Ever since the Enron scandal broke, the IT industry has been mulling its accounting practices. Maybe it’s no wonder, then, that accountants would turn their attention to IT.
The Canadian Institute of Chartered Accountants (CICA) Wednesday released a publication designed for the board of
directors in an enterprise company. Called “”20 Questions Directors Should Ask About IT,”” it’s a 14-page document that tries to give senior decision-makers a framework in which to feel comfortable discussing technology strategies. The CICA says it wanted to offer something for “”generalists”” — people who need to be involved in IT but can’t keep pace with its changes.
You don’t hear the term “”generalist”” much anymore. When personal computers became common in the late 1980s, the world was still divided between the geeks and the “”normal”” people — people who turned to technology only if absolutely necessary, never for its own sake. Those walls were broken down somewhat as PCs became (a little) easier to use, and the popularity of e-mail gave consumers a good reason to turn to their desktops every day. At this point, a culture shift occurred in which it was no longer fashionable to be completely ignorant of IT. The idea of a generalist who had no knowledge of search engines, online shopping or how to print became a euphemism for luddite. That’s partially because the triumph of technology became the preeminent business story of the 1990s, just as its struggles are the hot topic of this new decade. When 20-year-old upstarts became dot-com millionaires, many board members no doubt realized they had a lot of catching up to do. Now that we’re in a downturn, however, putting their head back in the sand is not an option.
The question is how far their heads ever came out of the sand. With only a cursory reading of Fortune, Forbes or the technology section of a daily paper, it would have been possible to pick up enough jargon to avoid embarrassment in a board meeting and pass yourself off like an armchair IT manager at parties. With return-on-investment pressures what they are today, that’s no longer possible.
With that in mind, the CICA’s document does a remarkably comprehensive job of covering all the bases. The 20 questions are grouped into three main areas — strategic issues, internal control issues and risk issues — which provide an excellent means of prioritizing the discussion. These broad topics are further categorized into the factors and metrics that need to be considered, like personnel, performance, governance and availability. Many of the questions themselves elicit “”yes”” or “”no”” responses, but several others are first-rate. “”How has management ensured that it has identified the required technology expertise and how is top talent attracted and retained?”” asks one. “”What is management doing to ensure that employees are aware of, and are in compliance with, the company’s information and security policies?”” goes another. These may sound deceptively simple, but if more enterprises had tackled them earlier, we would not be hearing about the customer relationship management challenges and other IT project-related nightmares that are becoming so common.

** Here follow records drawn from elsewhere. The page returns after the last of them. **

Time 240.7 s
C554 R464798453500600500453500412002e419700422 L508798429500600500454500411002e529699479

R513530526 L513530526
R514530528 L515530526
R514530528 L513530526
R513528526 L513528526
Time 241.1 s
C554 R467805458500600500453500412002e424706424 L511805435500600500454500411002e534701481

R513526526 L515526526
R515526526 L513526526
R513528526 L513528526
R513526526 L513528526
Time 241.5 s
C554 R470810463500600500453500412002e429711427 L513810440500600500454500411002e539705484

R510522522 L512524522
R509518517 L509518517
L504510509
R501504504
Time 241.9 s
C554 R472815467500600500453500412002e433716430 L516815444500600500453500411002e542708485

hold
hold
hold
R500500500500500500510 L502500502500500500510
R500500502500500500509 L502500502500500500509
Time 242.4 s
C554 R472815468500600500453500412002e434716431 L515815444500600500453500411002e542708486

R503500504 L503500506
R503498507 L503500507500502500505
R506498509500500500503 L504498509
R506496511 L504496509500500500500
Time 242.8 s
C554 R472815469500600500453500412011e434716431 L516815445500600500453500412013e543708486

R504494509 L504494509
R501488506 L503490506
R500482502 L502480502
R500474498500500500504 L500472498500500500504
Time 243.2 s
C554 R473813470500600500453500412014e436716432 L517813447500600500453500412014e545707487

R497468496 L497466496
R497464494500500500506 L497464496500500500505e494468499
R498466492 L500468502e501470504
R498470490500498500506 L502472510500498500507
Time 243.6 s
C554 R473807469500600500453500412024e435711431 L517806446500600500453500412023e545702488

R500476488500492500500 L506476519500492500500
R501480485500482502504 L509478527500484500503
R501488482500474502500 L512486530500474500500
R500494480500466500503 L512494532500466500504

One of the most difficult parts of planning an IT project is getting management on side. Many board members are no doubt overwhelmed by the technical details, but a mixture of fear and resentment probably keeps them from asking something stupid. On the flip side, IT people often find themselves blamed when they are given mixed signals from management.
It has taken the accounting industry to develop a checklist that intelligently phrase the questions that could organize a productive planning session, and the CICA is to be commended. Smart IT managers will read these questions too, and develop answers for them before they enter the boardroom. Finally, a way to get specifics about a field in which nothing is general.